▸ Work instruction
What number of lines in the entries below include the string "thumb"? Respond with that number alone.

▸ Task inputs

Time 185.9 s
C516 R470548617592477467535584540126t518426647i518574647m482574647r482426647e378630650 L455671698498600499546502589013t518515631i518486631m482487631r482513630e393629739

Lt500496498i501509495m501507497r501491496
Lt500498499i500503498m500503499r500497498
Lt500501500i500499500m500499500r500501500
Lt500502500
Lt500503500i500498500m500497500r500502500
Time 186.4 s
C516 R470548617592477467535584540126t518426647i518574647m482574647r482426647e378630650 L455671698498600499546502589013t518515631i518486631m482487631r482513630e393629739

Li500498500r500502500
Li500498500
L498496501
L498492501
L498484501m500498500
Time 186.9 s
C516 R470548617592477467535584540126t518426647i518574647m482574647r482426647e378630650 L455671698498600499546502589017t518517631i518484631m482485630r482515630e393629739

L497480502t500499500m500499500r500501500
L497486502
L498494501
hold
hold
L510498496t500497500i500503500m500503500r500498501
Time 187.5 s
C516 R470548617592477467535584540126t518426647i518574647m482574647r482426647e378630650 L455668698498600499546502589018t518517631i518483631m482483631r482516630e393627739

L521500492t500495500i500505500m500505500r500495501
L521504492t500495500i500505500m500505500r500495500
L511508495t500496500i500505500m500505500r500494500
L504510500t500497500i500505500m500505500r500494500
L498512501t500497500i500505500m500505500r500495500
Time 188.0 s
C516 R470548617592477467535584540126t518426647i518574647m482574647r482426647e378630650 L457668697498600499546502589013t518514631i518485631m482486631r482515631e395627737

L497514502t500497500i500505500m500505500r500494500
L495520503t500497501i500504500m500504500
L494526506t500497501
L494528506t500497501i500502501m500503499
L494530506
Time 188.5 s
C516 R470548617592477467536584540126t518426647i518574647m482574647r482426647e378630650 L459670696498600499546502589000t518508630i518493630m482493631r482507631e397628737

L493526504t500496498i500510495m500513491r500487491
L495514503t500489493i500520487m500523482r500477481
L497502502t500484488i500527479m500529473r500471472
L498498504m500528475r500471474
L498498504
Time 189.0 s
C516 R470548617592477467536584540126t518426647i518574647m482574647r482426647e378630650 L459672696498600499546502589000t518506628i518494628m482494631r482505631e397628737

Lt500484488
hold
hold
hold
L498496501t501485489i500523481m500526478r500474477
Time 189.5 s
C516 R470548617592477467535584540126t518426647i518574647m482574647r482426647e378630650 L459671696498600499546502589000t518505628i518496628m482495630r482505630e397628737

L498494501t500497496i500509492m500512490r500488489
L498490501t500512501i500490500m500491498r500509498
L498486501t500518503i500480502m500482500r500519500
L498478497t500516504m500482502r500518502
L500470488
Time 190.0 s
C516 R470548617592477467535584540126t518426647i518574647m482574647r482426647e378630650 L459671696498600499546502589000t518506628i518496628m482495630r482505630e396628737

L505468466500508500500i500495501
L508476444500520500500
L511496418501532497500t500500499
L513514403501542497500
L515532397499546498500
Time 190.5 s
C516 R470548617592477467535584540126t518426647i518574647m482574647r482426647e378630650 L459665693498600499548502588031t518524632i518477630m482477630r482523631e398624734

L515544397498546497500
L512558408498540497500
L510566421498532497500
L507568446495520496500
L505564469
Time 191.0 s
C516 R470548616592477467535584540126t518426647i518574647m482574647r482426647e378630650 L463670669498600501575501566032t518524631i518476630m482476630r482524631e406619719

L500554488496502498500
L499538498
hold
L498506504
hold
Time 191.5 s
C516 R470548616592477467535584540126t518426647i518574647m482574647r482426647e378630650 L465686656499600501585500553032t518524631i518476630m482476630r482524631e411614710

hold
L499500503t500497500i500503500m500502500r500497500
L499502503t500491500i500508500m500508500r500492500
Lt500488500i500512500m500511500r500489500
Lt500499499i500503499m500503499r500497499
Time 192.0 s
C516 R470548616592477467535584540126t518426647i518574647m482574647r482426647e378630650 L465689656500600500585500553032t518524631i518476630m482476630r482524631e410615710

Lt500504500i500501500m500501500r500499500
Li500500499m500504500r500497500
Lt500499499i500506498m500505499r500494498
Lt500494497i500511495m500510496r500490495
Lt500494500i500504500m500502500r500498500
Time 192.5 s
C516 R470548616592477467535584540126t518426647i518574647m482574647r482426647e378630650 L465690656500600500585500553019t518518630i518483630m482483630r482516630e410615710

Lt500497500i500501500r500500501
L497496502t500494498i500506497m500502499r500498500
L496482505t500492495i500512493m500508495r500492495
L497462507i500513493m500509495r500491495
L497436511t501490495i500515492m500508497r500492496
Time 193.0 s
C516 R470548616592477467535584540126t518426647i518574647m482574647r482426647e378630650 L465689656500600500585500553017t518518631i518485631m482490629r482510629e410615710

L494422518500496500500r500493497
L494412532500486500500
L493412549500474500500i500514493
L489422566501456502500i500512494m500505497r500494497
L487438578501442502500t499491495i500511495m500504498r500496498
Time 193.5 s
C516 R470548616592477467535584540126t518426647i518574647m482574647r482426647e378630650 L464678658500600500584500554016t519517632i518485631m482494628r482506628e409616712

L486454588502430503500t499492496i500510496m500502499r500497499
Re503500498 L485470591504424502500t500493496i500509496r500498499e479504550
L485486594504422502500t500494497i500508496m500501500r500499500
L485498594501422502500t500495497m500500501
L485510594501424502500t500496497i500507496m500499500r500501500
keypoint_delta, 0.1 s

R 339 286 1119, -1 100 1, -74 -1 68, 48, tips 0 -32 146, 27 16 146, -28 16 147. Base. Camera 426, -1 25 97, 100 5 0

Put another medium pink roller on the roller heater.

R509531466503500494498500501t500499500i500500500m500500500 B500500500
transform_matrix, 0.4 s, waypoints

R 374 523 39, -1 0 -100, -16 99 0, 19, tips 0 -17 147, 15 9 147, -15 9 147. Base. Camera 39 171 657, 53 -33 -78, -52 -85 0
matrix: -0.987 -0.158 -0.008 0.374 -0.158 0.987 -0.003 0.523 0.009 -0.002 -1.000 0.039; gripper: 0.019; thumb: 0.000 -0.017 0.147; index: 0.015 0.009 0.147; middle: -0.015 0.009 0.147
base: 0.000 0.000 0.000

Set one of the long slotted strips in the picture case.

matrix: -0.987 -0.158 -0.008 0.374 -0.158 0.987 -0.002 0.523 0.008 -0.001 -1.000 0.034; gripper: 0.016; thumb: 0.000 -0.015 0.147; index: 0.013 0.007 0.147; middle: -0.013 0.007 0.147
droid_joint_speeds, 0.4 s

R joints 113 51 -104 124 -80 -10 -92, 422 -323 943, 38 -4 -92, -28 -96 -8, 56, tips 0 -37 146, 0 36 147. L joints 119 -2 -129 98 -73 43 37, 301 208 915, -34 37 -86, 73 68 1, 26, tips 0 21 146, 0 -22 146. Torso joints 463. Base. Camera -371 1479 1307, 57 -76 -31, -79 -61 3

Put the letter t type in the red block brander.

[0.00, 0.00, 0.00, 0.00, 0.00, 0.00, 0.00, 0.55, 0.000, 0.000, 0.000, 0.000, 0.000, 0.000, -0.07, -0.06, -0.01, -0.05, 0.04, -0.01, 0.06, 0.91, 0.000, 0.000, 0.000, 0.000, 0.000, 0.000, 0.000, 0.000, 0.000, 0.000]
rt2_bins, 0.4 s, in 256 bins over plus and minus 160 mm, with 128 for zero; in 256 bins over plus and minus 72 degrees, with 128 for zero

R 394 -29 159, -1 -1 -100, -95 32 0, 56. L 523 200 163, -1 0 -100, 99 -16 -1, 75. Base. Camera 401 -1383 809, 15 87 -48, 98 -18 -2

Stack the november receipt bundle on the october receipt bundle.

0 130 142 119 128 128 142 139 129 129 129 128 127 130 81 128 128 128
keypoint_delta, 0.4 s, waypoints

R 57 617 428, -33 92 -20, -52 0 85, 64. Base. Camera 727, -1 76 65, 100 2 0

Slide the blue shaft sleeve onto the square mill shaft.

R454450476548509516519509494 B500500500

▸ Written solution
2